You can replace a failed YB-Master server in a YugabyteDB cluster.

Examples included in this document use the following scenario:

- The cluster includes three yb-master servers: `M1`, `M2`, `M3`.
- YB-Master server `M1` failed and needs to be replaced.
- A new YB-Master server (`M4`) will replace `M1`.
- The default master RPC port is `7100`

If the YB-Master to be replaced is already dead (for example, the VM was terminated), you would need to perform the `REMOVE` step first, and then the `ADD` step.

1. Start the replacement YB-Master server in standby mode by setting the `--master_addresses` flag to an empty string (`""`), as follows:

   ```sh
   ./bin/yb-master --master_addresses="" --fs_data_dirs=<your_data_directories> [any other flags you would typically pass to this master process]
   ```

   When the `--master_addresses` is `""`, this YB-Master server starts without joining any existing master quorum. The node will be added to the master quorum in a later step.

2. Add the replacement YB-Master server into the existing cluster by running the [`yb-admin change_master_config ADD_SERVER`](../../../admin/yb-admin/#change-master-config) command, as follows:

   ```sh
   ./bin/yb-admin --master_addresses M1:7100,M2:7100,M3:7100 change_master_config ADD_SERVER M4 7100
   ```

3. Remove the failed YB-Master server from the cluster by using the [`yb-admin change_master_config REMOVE_SERVER`](../../../admin/yb-admin/#change-master-config) command, as follows:

   ```sh
   ./yb-admin --master_addresses M1:7100,M2:7100,M3:7100,M4:7100 change_master_config REMOVE_SERVER M1 7100
   ```

   Make sure to specify all YB-Master addresses, including M4, to make sure that if M4 becomes the leader, then yb-admin can find it.
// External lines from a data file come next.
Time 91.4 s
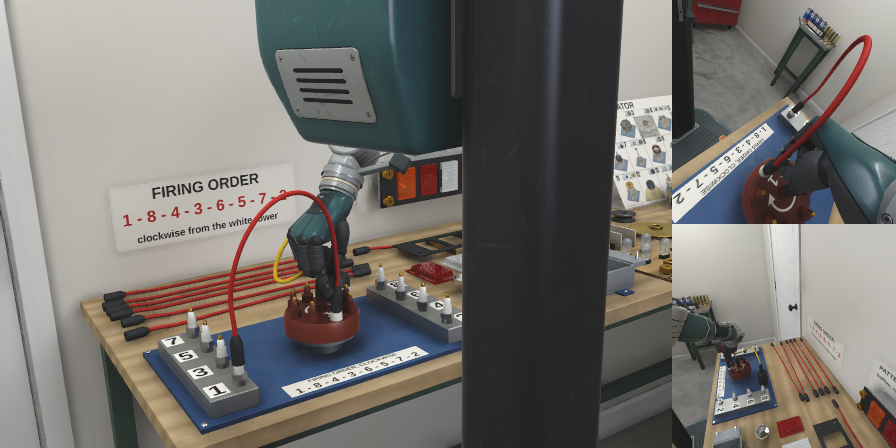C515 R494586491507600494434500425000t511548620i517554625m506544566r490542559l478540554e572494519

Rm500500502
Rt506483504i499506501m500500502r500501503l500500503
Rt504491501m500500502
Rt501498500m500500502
4. Validate cluster by checking that your set of masters is now `M2`, `M3` and `M4`, as follows:

   ```bash
   ./yb-admin --master_addresses M2:7100,M3:7100,M4:7100 list_all_masters
   ```

Until [#1542](https://github.com/yugabyte/yugabyte-db/issues/1542) is implemented, the YB-TServer by default can only be aware of the YB-Master servers that are encoded in the `--tserver_master_addrs` flag with which they are started. If any of those YB-Master servers are still part of the active quorum, then they can propagate the new master quorum via heartbeats. If none of the current YB-Master servers are present in the YB-TServer flag, then the YB-TServer cannot join the cluster. Therefore, it is important to update `--tserver_master_addrs` on every YB-TServer to the new set of master addresses as `M2:7100,M3:7100,M4:7100`.